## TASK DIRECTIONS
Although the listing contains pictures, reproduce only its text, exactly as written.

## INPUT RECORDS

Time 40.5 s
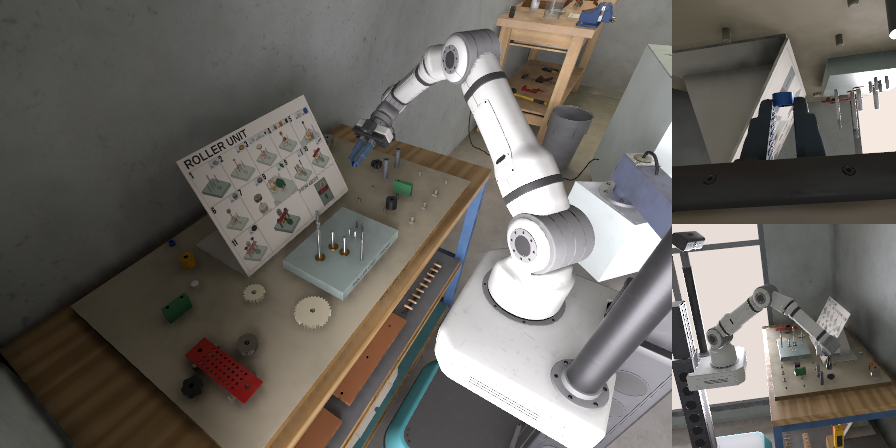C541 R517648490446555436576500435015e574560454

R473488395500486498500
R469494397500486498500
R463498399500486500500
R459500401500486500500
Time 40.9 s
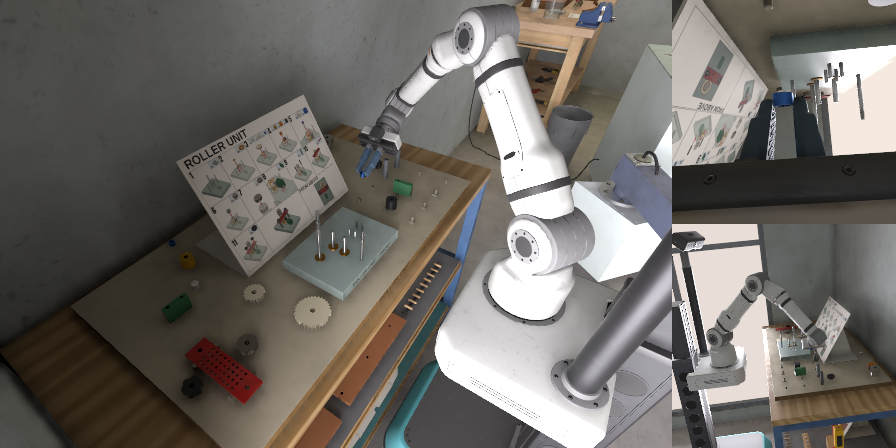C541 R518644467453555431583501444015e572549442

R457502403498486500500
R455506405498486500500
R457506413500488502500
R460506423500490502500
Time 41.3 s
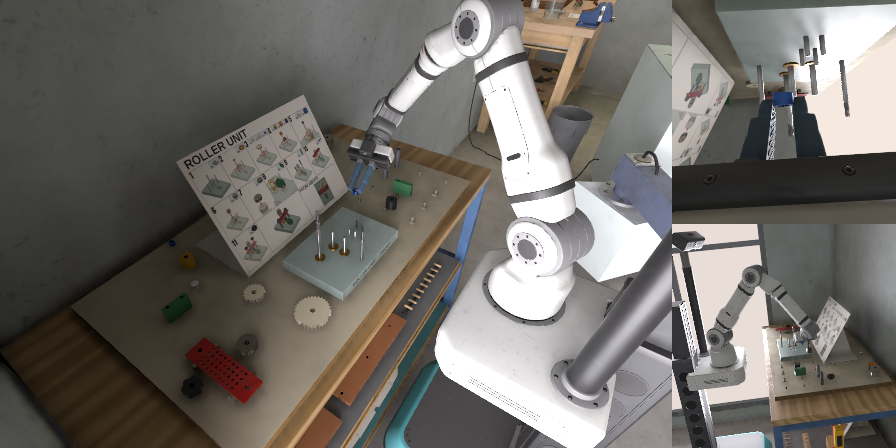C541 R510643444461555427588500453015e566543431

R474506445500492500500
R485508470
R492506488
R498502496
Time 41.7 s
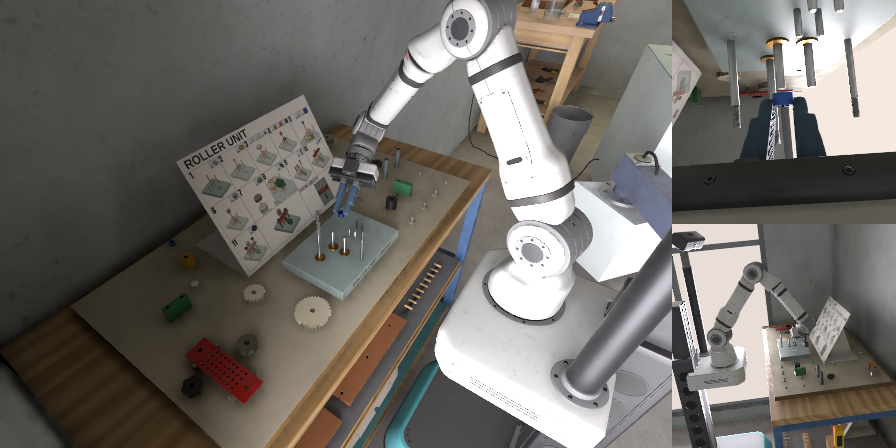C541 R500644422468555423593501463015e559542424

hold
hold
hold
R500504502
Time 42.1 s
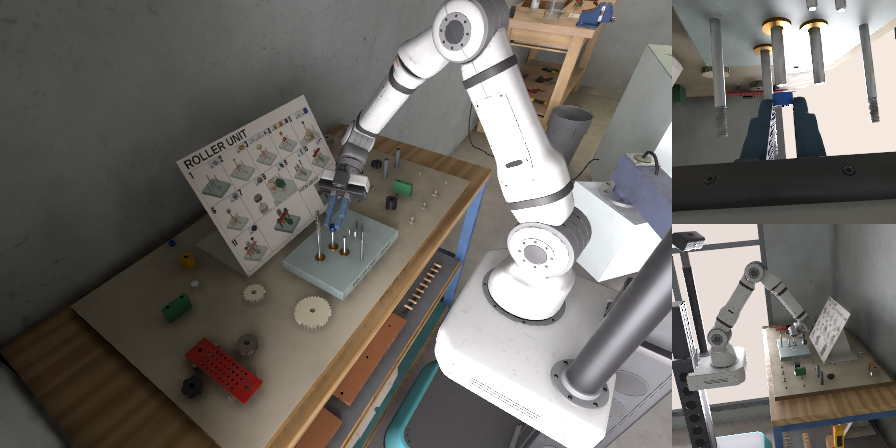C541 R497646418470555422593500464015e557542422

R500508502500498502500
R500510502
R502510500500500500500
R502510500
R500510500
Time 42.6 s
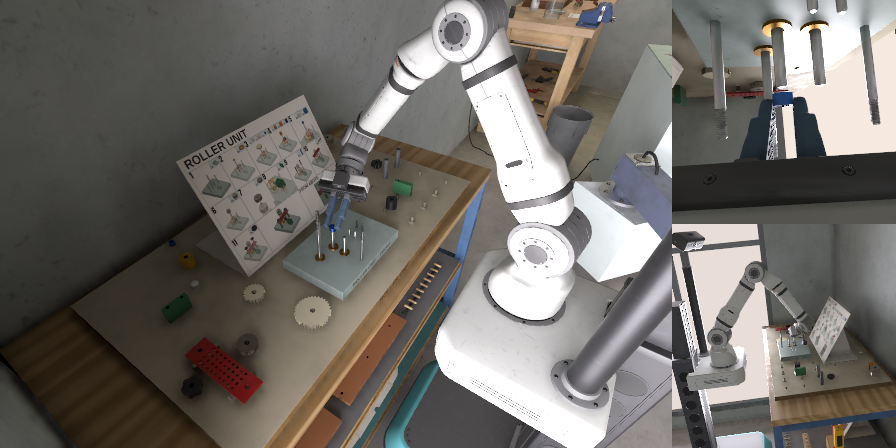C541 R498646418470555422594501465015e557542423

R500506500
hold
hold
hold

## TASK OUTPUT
Time 40.5 s
C541 R517648490446555436576500435015e574560454

R473488395500486498500
R469494397500486498500
R463498399500486500500
R459500401500486500500
Time 40.9 s
C541 R518644467453555431583501444015e572549442

R457502403498486500500
R455506405498486500500
R457506413500488502500
R460506423500490502500
Time 41.3 s
C541 R510643444461555427588500453015e566543431

R474506445500492500500
R485508470
R492506488
R498502496
Time 41.7 s
C541 R500644422468555423593501463015e559542424

hold
hold
hold
R500504502
Time 42.1 s
C541 R497646418470555422593500464015e557542422

R500508502500498502500
R500510502
R502510500500500500500
R502510500
R500510500
Time 42.6 s
C541 R498646418470555422594501465015e557542423

R500506500
hold
hold
hold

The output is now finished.